等最后一批“顽固分子”被处理后,整个晾干过程才算真正结束,这时候,可以用大大的尼龙袋封装了,防止受潮。赶上哪一天家里老人、小孩想吃泡米了,便打开尼龙袋,舀出来一些,再次放在屋外晾一晾。泡米要入口,还需要经过一道炒熟的程序,这个炒的程序却不是直接将阴干后的熟糯米倒进热锅里翻炒,而是需要借助河沙。

村口的举水河发源于大别山南麓,到了老家已经属于中游了,宽阔的山间冲积平原使得河滩里沉积了上好的河沙,沙子颗粒细小,质地白净。母亲拿着一个脸盆,一个竹筛来到河滩,舀上沙子倒在竹筛上,粉尘状的细沙也就过滤掉了,中等颗粒的沙子留了下来,炒泡米要的正是中等颗粒的沙子。回家后,母亲吩咐我烧火,她在锅里倒少许花生油,待油烧热后,她将河沙倒进锅里,不断翻炒,直至河沙炒热,变得滚烫,呈现黑色。这时候,母亲将早已备好的风干熟糯米倒进滚烫的沙子中,立马用锅铲铲起热沙将其紧紧覆盖,在滚烫沙子的烤焙下,原本风干颗粒瘦小的熟糯米立刻膨胀起来,一颗一颗像变魔法似的变得胀鼓鼓、圆溜溜,饱满喜人。

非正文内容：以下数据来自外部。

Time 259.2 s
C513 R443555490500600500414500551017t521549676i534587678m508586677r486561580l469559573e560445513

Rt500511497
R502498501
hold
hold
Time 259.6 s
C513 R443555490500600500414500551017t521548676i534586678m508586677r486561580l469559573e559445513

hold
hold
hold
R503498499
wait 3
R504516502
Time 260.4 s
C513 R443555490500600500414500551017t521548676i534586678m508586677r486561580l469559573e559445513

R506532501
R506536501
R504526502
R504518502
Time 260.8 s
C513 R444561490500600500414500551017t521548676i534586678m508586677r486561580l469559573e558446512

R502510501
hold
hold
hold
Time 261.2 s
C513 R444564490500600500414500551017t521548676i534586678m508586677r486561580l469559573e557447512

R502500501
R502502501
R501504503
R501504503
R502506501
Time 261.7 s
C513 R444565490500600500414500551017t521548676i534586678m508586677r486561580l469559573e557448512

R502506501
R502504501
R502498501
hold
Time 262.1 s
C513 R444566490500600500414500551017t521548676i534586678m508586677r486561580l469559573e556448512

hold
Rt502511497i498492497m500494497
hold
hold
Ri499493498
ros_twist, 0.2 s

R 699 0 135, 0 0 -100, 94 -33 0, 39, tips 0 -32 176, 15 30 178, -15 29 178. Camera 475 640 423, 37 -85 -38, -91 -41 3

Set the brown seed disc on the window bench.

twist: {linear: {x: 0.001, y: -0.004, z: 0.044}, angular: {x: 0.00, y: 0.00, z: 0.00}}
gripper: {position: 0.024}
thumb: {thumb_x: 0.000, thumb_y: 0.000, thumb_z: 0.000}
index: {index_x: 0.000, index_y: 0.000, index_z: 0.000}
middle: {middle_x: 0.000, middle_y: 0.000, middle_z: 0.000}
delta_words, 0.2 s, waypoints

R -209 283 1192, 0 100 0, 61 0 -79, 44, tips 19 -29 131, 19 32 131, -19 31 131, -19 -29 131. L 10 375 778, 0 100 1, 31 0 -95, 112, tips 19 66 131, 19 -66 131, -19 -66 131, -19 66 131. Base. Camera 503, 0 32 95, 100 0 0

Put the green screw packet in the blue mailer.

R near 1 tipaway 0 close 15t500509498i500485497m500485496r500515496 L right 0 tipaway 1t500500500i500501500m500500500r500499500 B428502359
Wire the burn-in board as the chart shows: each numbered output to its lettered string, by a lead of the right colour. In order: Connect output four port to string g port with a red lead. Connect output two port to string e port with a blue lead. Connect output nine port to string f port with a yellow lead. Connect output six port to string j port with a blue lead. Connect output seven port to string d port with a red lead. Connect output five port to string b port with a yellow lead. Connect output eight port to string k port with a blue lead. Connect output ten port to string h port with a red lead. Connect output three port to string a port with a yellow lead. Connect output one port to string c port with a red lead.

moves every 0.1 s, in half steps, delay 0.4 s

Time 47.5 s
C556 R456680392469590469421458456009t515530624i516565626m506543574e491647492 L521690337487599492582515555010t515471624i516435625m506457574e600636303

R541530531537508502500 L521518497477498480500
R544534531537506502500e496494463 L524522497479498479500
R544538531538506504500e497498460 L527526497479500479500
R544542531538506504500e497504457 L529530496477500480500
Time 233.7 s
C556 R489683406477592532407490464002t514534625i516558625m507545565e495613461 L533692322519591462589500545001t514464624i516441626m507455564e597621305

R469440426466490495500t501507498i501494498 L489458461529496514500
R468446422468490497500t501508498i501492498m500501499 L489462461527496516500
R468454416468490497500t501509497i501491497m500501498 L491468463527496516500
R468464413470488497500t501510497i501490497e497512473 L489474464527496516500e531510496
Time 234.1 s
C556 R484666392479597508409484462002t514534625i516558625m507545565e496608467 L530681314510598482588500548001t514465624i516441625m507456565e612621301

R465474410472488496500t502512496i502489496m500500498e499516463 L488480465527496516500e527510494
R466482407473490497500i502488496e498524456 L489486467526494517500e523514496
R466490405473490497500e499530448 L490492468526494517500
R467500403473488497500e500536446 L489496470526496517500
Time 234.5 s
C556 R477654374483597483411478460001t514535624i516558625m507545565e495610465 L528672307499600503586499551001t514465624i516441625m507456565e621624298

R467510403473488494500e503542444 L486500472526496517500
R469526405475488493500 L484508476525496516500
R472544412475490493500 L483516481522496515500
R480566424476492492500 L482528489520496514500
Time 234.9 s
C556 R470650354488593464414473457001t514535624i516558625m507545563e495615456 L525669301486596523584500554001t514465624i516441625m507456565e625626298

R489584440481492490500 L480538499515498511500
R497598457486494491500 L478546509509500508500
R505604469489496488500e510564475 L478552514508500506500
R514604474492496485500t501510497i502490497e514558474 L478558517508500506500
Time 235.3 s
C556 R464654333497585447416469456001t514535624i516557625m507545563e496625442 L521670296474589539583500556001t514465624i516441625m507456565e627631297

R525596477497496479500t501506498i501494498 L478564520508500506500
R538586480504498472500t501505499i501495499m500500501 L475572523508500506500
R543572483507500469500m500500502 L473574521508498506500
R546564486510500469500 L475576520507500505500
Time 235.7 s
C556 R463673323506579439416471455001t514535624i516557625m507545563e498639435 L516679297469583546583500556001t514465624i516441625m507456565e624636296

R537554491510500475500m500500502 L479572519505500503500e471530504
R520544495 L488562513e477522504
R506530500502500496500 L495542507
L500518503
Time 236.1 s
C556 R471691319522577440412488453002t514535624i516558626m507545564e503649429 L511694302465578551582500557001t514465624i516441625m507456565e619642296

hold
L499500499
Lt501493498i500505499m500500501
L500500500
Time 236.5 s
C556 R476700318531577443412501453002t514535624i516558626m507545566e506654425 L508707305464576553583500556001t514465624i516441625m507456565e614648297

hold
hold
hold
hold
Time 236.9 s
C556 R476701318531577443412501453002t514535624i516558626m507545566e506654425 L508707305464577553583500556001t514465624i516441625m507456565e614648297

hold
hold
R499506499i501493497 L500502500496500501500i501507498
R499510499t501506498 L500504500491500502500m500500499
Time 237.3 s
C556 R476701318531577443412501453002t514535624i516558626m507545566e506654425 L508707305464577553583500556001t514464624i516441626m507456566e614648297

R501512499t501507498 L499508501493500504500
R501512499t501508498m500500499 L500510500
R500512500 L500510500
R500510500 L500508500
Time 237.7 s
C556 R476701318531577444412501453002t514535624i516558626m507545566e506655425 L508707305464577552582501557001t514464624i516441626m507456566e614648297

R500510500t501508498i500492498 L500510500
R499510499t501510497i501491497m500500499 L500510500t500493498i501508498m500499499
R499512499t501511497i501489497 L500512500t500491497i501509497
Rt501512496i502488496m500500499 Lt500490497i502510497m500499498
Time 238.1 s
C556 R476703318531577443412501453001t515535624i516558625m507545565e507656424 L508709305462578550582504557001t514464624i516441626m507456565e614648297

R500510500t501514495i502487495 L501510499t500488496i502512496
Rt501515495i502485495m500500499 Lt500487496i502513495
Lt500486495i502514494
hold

母亲顺手拿起事先准备好的米筛,将沙子和泡米混合物导入其中,细小的沙子从米筛露进锅里,可以再次重复利用,而泡米颗粒粗大留在了米筛,母亲将它们倒进一旁的大瓷钵里。经过烤焙的泡米奇香无比,我早已忍耐不住肚子里的馋虫,趁母亲不注意抓起一把就往嘴里塞,果真香脆,而母亲则如法炮制,将其他风干的熟糯米一轮一轮地炒熟,装泡米的大瓷钵很快满了起来。

泡米的最“正宗”吃法不是直接干吃,而是抓起几把泡米放进碗里,撒些白糖,然后用刚烧开的热水冲泡,拿汤匙搅动,不多时,一碗香喷喷的冲泡米便做好了。在物质不丰富的九十年代,我老家的乡亲们喜欢用它待客,客人远道而来,而午饭或者晚饭尚早,这时候,主人会很热情地给客人冲上一碗泡米打打尖,垫垫肚子,主客谈笑,乡情浓浓。

泡米还有另外一种制作方法,那便是从木甑取出熟糯米后,立马找个扁平的盘子来,类似于装瓜子那种小盘,用水将小盘打湿,然后将熟糯米舀进小盘里,用洗净的手将熟糯米由中心向小盘周围方向压平,直至压成小盘面积那般大小。然后将小盘倒扣在簸箕上,一个盘状的糯米饼便做成了。待所有糯米饼做好后,也如法阴干,最后入口却不是用河沙炒,而是用油炸。当糯米饼放进热油锅的那一刻,整个糯米饼也会很快“涨身价”,整个地变大了一圈。在那个经济拮据的年代,我的乡亲平时舍不得吃,待哪一天有亲人生病了,他们便用厚纸将现炸的糯米饼包好,拿着去看望病人,希望病人早日康复,生活能像圆圆的糯米饼一样圆圆满满、顺顺利利。

如今时代飞速发展,生活条件今非昔比,物质生活极大丰富,各种让人眼花缭乱的商品摆在超市货架上供人挑选,然而,我却总也忘不了那一碗简单香甜的泡米。